Diese Einstellung des Adels von einer gewissen Überlegenheit, die natürlich auch mit entsprechenden Verpflichtungen einhergeht, hat England in die Welt hinausexportiert. Die Engländer sind diejenigen, die in stoischer Ruhe und immer unter Wahrung des Gesichts und der Körperhaltung die Welt mit ihren Werten erobert haben. Dieses Land war und ist bis heute eine der größten Kolonialmächte der europäischen Nationen. Und anders als alle Anderen, sind sie bis heute ungemein stolz darauf. Daran hat kein Krieg und kein Widerstand etwas ändern können. Die Nationalhymmne besingt bis heute lautstark diese Überlegenheit und wird bei jedem Anlass von allen Engländern gesungen. Ausnahmslos und überzeugt. Das britische Empire war eine Macht. Das heute Commonwealth folgt in ihren Fußstapfen. Ohne England gäbe es kein englisches Australien, kein Neuseeland, kein Indien. Ohne den Einfluss der Engländer wäre es aber auch zu keinem Mahatma Gandhi gekommen. Die Medaillie hat immer zwei Seiten und birgt ungeahnte Schätze. 

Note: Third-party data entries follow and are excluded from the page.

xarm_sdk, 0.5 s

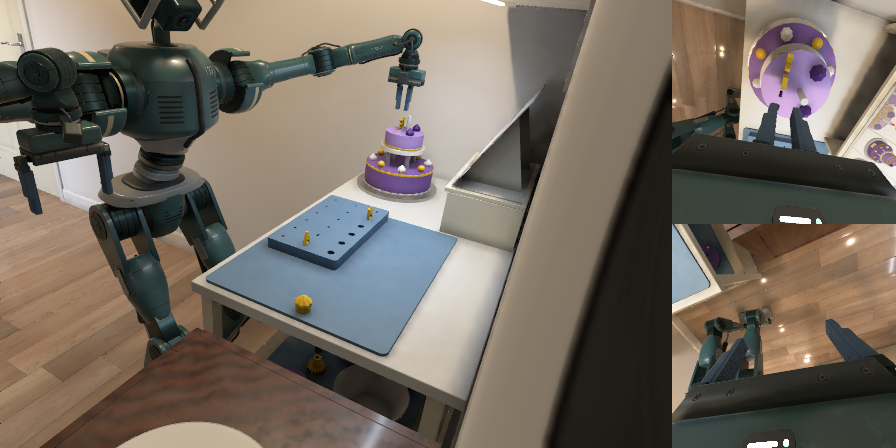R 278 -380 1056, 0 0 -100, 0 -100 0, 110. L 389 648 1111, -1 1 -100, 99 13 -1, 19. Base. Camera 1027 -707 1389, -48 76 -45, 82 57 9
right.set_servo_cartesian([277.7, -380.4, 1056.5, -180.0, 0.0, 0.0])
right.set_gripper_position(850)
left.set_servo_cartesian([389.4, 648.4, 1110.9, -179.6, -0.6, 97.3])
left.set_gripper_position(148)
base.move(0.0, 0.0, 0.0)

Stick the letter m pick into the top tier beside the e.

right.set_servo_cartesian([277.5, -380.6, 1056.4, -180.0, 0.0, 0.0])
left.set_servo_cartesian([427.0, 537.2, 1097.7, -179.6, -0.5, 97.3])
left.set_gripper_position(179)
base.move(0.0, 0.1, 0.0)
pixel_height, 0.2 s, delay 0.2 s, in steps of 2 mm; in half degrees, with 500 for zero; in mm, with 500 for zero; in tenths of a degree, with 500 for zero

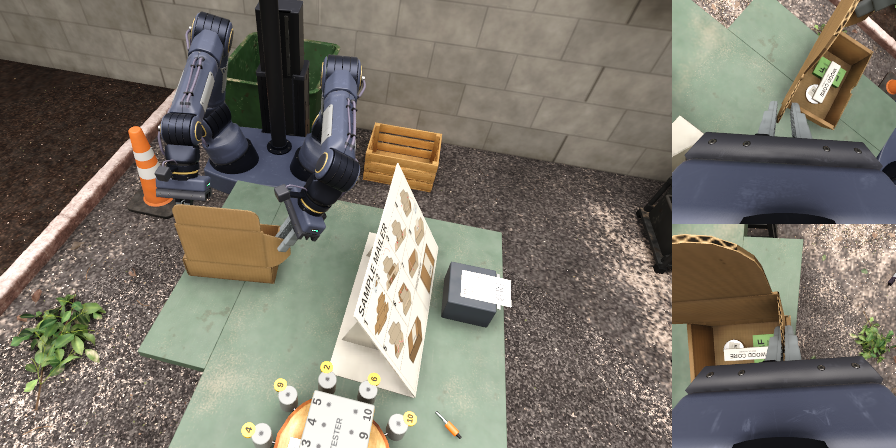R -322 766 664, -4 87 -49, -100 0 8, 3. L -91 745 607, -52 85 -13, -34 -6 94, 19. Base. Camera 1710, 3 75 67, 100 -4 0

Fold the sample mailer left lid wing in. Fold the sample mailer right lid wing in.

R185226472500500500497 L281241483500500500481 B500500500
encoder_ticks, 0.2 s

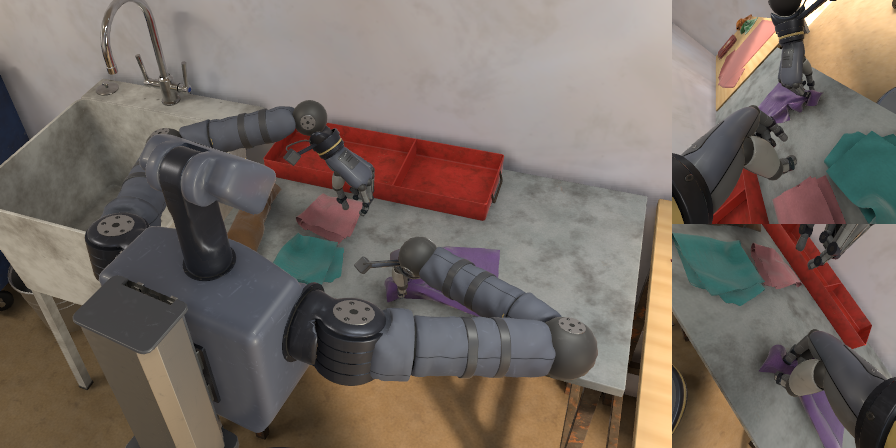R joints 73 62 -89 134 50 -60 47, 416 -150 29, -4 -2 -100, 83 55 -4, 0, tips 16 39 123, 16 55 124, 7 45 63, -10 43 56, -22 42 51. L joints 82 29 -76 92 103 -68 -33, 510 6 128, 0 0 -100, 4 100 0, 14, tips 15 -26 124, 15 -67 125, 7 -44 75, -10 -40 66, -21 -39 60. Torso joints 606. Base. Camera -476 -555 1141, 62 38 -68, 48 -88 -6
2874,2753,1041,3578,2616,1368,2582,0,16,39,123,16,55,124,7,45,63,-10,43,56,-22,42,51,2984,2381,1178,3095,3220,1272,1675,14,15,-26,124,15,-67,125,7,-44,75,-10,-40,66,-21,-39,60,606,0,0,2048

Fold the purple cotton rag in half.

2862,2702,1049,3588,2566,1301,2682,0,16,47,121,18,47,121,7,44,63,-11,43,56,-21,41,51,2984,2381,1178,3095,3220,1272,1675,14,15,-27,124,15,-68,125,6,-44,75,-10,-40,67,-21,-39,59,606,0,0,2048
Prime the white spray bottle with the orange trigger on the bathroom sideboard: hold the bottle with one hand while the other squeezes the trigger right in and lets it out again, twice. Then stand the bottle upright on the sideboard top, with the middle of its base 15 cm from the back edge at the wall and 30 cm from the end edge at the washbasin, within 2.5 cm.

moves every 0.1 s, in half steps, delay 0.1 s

Doch es gibt auch ein ganz anderes England. Das, der Industriealisierung. Das, der Unterpriveligierten. Derjenigen, die in den Kohleminen und Stahlwerken der herrschenden Schichten ihr Leben liessen. Ihre Wohnsiedlungen sind genauso unverkennbar, wie die Schlösser auf der anderen Seite der Extreme. Sie sind dort geblieben, wo es früher Arbeit gab und jetzt an den meisten Stellen Arbeitslosigkeit vorherrscht. Ich kenne die langsam verfallenen Innenstädte, die von besseren Zeiten träumen. Ich kenne die Mütter mit den vielen Kindern. Und ich kenne den teilweise erschreckenden Gesundheits-, Bildungs- oder Ernährungsstand in diesen Schichten der Gesellschaft. 

 

Seit vielen Jahren wird versucht, Brücken zu bauen, doch die ursprüngliche Einstellung von einem Besser und Schlechter hat sich nicht verändert. Zusammenschließen tut man sich nur, wenn es gegen eine Bedrohung von außen geht. Nur eines muss immer sicher sein, der Weg darf nie dem des Kontinents ähneln. Schließlich ist man eine Insel. Schließlich ist man England!

 

Was auch immer die Politik und das Selbstverständnis dieses Volkes treiben - ich freue mich jedes Jahr wieder herzukommen. In diese kondensierte Vergangenheit mit den freundlichsten Verkäufern der Welt, den drolligsten Sprachkapriolen, den schrulligsten alten Damen und den verwinkelsten Gespensterhäusern, die sich die Phantasie ausmalen mag. Ich liebe die weiten grünen Hügel, diese prachtvollen Gärten und die herrlichen Hausfassaden. Ich liebe dieses Traditionsbewußtsein. Es ist zuviel, stimmt, aber es hat auch genau den Schwung, der mir aus meiner Heimat fehlt. Vielleicht ist es deshalb so anziehend durch Oxford's Straßen zu schlendern oder Shakespeares Versen zu lauschen. Vielleicht steht auch ich deshalb immer mal wieder vor dem Buckingham Palace und halte nach der Queen Ausschau. Und vielleicht fühle ich mich auch deshalb sowohl in der Westminster Abbey als auch in Stonehenge komplett und ganz und gar heimelig.